La gran esperanza del presidente pasaba porque el coronavirus y sus plagas asociadas quedaran enterradas por las buenos números macroeconómicos de los primeros tres años de su presidencia, su pretensión de reflotar la industria pesada estadounidense y su teórica enmienda a un orden mundial encabezado por una China a la que siempre ha acusado de esquilmar al trabajador estadounidense. En ese sentido su mensaje y su programa no quedaba muy lejos del de un Bernie Sanders que también criticaba los acuerdos de libre comercio y culpa a la globalización y los neoliberales de haber destruido el tejido económico y social de los Estados Unidos no volcados a la alta tecnología y la educación de y para las élites.

Joe Biden, en cambio, representaba en más de un sentido la conexión no sólo con las políticas demócratas entre 2008 y 2016, sino también con la visión multilateral y volcada la política mundial y el liderazgo internacional abanderada por los republicanos hasta la victoria de hace cuatro años. En Pensilvania, el Estado que necesitaba ganar para no quedar a merced de otros territorios mucho más dudosos, como Florida o Texas, Biden dio un discurso final esperanzado y cauto. «Mañana es el comienzo de un nuevo día», dijo en Pittsburgh, para a continuación enfatizar su certidumbre en la victoria.

Acompañado por la cantante Lady Gaga, que pidió el voto para el hombre que fue vicepresidente con Barack Obama, Biden prometió trabajar para un futuro capaz de superar la atroz brecha entre rojos y azules, habló de cicatrizar las llagas sectarias y juró que pondría coto desde el primer día a un coronavirus que sigue desatado. Que sea capaz de lograrlo está por ver, pero que el virus respiratorio avanza imparable es algo que nadie puede discutir. El primer martes después del primer lunes de noviembre recibió a millones de votantes mientras las radios y televisiones recuerdan que son ya 9.380.000 los positivos detectados, 93.300 el último día, y 231.000 fallecidos, 539 el 2 de noviembre. Para dentro de un par de semanas las predicciones apuntan a la posibilidad de cerca de 2.000 muertos diarios.

Una de las obsesiones de Biden durante sus mítines de Pensilvania fue la de asegurar que entre sus planes no está la prohibición del fracking, la salvación de la economía local estos últimos años, por más que dentro de los demócratas abundan las voces, especialmente las situadas más a la izquierda, que llevan tiempo hablando de ponerle coto.
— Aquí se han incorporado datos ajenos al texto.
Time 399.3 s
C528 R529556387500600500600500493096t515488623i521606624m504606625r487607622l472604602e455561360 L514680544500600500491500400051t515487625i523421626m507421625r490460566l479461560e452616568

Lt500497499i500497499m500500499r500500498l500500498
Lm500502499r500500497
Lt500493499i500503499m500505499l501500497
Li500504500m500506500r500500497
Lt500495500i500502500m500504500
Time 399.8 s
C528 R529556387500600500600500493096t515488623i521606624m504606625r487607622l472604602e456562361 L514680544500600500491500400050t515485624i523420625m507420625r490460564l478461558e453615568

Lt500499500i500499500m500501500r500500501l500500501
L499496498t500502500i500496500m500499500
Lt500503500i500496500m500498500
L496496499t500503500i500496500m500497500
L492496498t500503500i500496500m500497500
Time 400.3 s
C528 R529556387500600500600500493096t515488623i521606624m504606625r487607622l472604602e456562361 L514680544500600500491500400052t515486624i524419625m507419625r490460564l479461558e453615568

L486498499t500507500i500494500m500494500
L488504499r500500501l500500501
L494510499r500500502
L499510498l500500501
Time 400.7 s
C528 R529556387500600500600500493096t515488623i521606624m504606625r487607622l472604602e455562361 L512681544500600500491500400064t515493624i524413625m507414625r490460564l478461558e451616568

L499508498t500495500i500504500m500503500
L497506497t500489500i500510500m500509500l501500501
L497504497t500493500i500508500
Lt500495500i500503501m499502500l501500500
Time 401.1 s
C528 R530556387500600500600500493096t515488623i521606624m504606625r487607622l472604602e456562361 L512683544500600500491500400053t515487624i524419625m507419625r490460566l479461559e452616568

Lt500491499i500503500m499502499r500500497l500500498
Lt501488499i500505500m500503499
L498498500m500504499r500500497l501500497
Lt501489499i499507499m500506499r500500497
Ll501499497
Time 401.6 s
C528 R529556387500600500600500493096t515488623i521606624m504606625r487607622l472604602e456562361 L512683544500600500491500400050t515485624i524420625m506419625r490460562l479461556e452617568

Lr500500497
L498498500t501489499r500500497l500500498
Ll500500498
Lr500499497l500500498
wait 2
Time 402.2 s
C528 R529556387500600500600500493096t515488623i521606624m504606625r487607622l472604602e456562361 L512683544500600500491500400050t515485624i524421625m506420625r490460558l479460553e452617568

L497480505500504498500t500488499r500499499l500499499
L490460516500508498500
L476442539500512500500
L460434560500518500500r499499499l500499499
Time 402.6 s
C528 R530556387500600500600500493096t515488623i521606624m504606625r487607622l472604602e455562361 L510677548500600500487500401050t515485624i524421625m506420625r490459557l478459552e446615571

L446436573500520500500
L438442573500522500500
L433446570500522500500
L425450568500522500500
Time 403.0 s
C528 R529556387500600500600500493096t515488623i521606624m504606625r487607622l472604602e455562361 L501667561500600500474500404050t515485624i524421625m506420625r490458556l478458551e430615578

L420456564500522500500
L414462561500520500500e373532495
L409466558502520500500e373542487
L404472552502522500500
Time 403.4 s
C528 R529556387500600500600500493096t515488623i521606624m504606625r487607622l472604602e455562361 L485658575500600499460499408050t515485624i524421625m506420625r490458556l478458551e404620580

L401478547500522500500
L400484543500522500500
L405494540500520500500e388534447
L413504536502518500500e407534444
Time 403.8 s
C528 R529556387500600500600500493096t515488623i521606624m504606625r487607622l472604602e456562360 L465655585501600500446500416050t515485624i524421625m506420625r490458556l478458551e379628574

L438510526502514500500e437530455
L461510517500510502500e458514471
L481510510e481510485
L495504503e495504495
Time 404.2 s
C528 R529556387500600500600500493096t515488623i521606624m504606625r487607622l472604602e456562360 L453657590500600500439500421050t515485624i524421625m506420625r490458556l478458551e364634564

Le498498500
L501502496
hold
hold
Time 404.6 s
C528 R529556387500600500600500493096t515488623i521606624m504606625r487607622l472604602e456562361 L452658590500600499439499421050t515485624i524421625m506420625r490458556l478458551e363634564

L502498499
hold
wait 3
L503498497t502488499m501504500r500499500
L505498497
A continuación afirmar que su rival «piensa que Wall Street construyó Estados Unidos. Wall Street no construyó Estados Unidos. La clase media construyó Estados Unidos y los sindicatos construyeron la clase media». Un mensaje que también había repetido en Ohio, mientras Trump, de

Carolina del Norte a Pensilvania, de Michigan a Wisconsin, vaticina malos tiempos para los trabajadores estadounidenses si su oponente, al que volvió a tachar de inútil, viejo y vendido, alcanzaba el Despacho Oval. La gran preocupación republicana ha sido que sus votantes no caigan en la desesperanza proyectada por los sondeos y salgan masivamente; los demócratas, por su lado, trataban de compensar el previsible crecimiento del voto republicano el día de las elecciones animando a los votantes negros e hispanos, que se han mostrado más renuentes en su apoyo a Joe Biden que lo que hicieron en 2016 y, por supuesto, 2012 y 2008 con, respectivamente, Hillary Clinton y Obama.

Estados Unidos, América como acostumbran a decir, votaba hoy con colas infinitas delante de los colegios electorales, con muchos comercios tapiados por el miedo a posibles disturbios y sometida al rompecabezas de los distintos usos horarios, que provocan que en unos estados las votaciones sigan mientras que en otros arranca el desfile de ganadores y perdedores.